The official image of Libya promoted by the NTC and the governments of the western powers that intervened in the war is the image of a united country entering a new phase of prosperity and democracy, but the reality is not so rosy. The complex mosaic of regions, towns and tribes has never looked so fragmented, so disunited, a collection of mini-estates each with its own feudal lord and its own army. The structure of the state and the relationship between local and national authorities are the crucial issues here, but at present no-one can see what form the changes may take. There is a danger that the current situation -- “neither peace nor war” -- may continue, with a high level of residual violence, less serious than the violence reported in Iraq since the US invasion in 2003 but still a cause for concern.
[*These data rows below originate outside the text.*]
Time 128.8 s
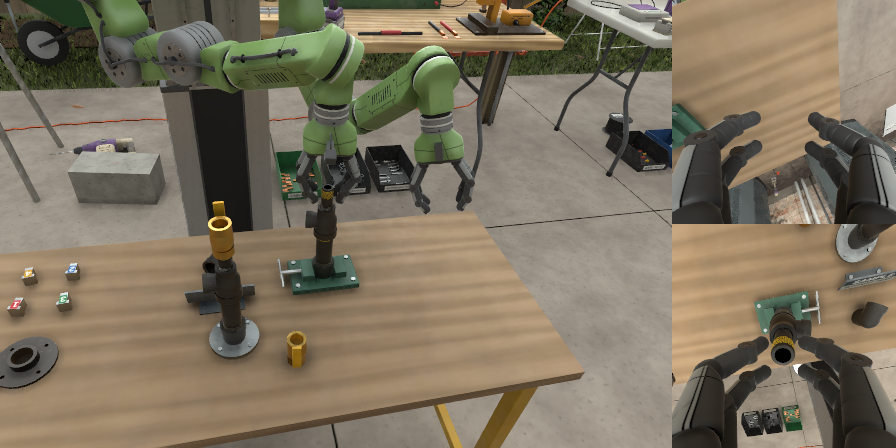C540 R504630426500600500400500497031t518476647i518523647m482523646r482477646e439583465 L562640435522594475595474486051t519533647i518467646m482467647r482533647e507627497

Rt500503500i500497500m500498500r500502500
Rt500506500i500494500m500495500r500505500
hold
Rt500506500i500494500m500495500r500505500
On the economic front, the return of the foreign oil companies established in the country before the war (Italian company Ente Nazionale Idrocarburi, French Total, German Wintershall, Spanish Repsol, and US companies ExxonMobil and Marathon Oil), operating mainly on sites guarded by local tribal militias, means that by the end of May 2012 Libyan production was back to the pre-intervention level of 1.6m barrels a day. The rebuilding operations, at an estimated cost of $200bn over 20 years, could prove to be more complicated than expected for the foreign undertakings on account of the widespread violence. On the other hand, instability offers substantial opportunities for private security firms and military outfits to make good money, and more than a dozen have already been engaged by France alone -- all paid for out of the pockets of the “Libyan people,” the people NATO forces were sent to rescue.

Translated by Barbara Wilson

Patrick Haimzadeh was a diplomat at the French embassy in Tripoli from 2001 to 2004. He is the author of Au Coeur de la Libye de Kadhafi (Inside Gathafi’s Libya), Jean-Claude Lattès, Paris, 2011.